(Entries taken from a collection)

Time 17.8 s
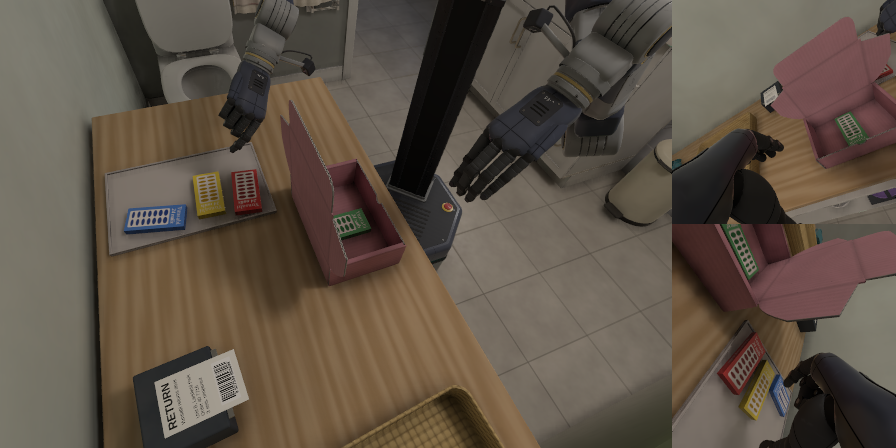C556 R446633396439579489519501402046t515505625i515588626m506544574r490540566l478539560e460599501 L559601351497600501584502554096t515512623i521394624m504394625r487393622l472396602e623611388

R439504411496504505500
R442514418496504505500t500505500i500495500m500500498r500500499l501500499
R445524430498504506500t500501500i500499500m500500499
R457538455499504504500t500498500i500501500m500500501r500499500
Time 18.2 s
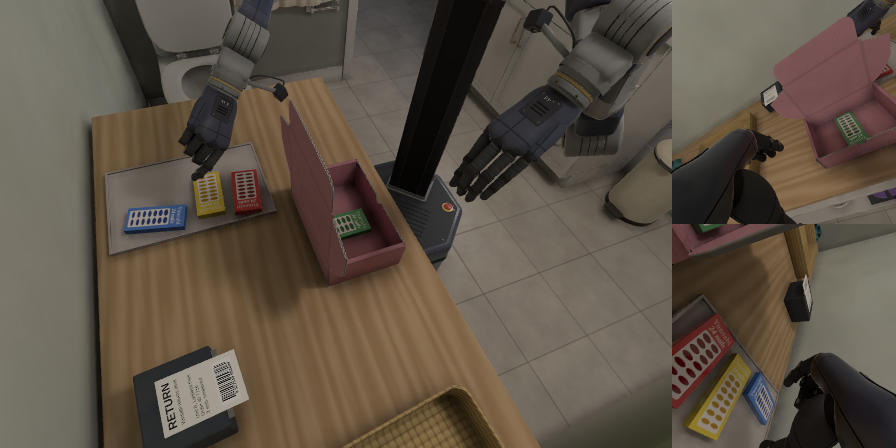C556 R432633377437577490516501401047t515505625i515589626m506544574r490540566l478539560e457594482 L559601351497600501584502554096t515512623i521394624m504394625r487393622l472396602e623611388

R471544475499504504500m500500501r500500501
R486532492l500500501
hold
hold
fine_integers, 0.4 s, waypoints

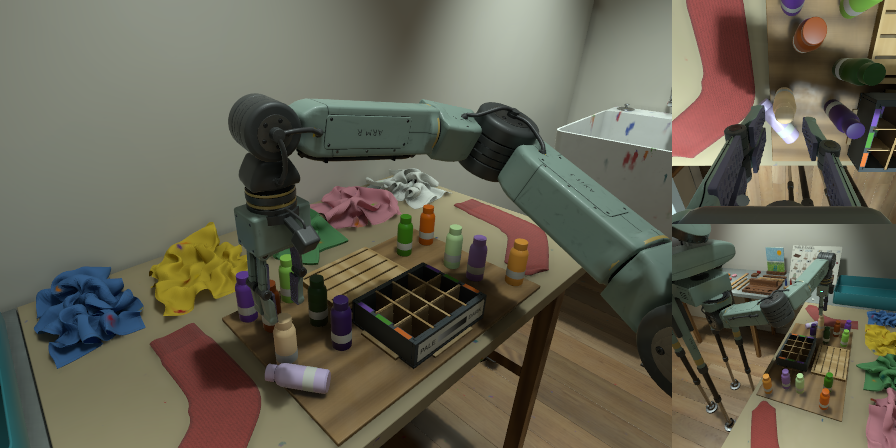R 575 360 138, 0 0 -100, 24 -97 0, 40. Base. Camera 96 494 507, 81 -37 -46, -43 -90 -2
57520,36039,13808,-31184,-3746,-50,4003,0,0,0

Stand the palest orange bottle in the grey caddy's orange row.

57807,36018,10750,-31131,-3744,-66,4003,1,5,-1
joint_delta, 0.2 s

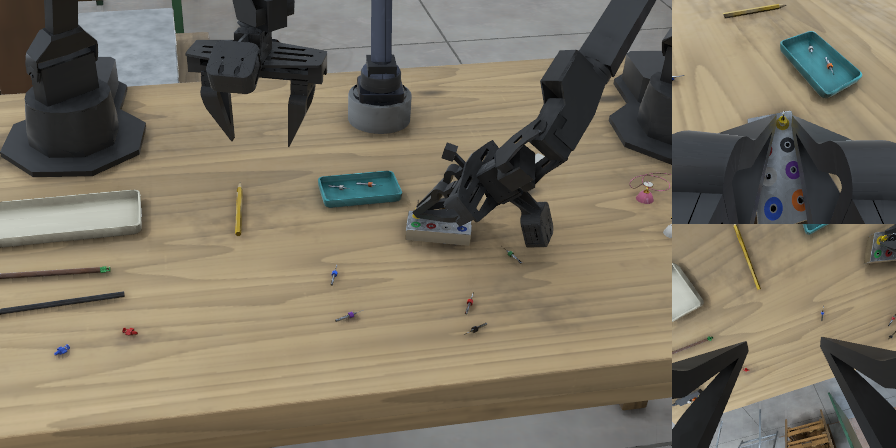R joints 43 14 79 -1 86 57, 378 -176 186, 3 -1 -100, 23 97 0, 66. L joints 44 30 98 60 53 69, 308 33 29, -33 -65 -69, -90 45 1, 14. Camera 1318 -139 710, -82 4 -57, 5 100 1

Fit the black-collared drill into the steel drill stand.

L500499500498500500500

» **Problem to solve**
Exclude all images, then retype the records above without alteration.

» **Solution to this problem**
Time 17.8 s
C556 R446633396439579489519501402046t515505625i515588626m506544574r490540566l478539560e460599501 L559601351497600501584502554096t515512623i521394624m504394625r487393622l472396602e623611388

R439504411496504505500
R442514418496504505500t500505500i500495500m500500498r500500499l501500499
R445524430498504506500t500501500i500499500m500500499
R457538455499504504500t500498500i500501500m500500501r500499500
Time 18.2 s
C556 R432633377437577490516501401047t515505625i515589626m506544574r490540566l478539560e457594482 L559601351497600501584502554096t515512623i521394624m504394625r487393622l472396602e623611388

R471544475499504504500m500500501r500500501
R486532492l500500501
hold
hold
fine_integers, 0.4 s, waypoints

R 575 360 138, 0 0 -100, 24 -97 0, 40. Base. Camera 96 494 507, 81 -37 -46, -43 -90 -2
57520,36039,13808,-31184,-3746,-50,4003,0,0,0

Stand the palest orange bottle in the grey caddy's orange row.

57807,36018,10750,-31131,-3744,-66,4003,1,5,-1
joint_delta, 0.2 s

R joints 43 14 79 -1 86 57, 378 -176 186, 3 -1 -100, 23 97 0, 66. L joints 44 30 98 60 53 69, 308 33 29, -33 -65 -69, -90 45 1, 14. Camera 1318 -139 710, -82 4 -57, 5 100 1

Fit the black-collared drill into the steel drill stand.

L500499500498500500500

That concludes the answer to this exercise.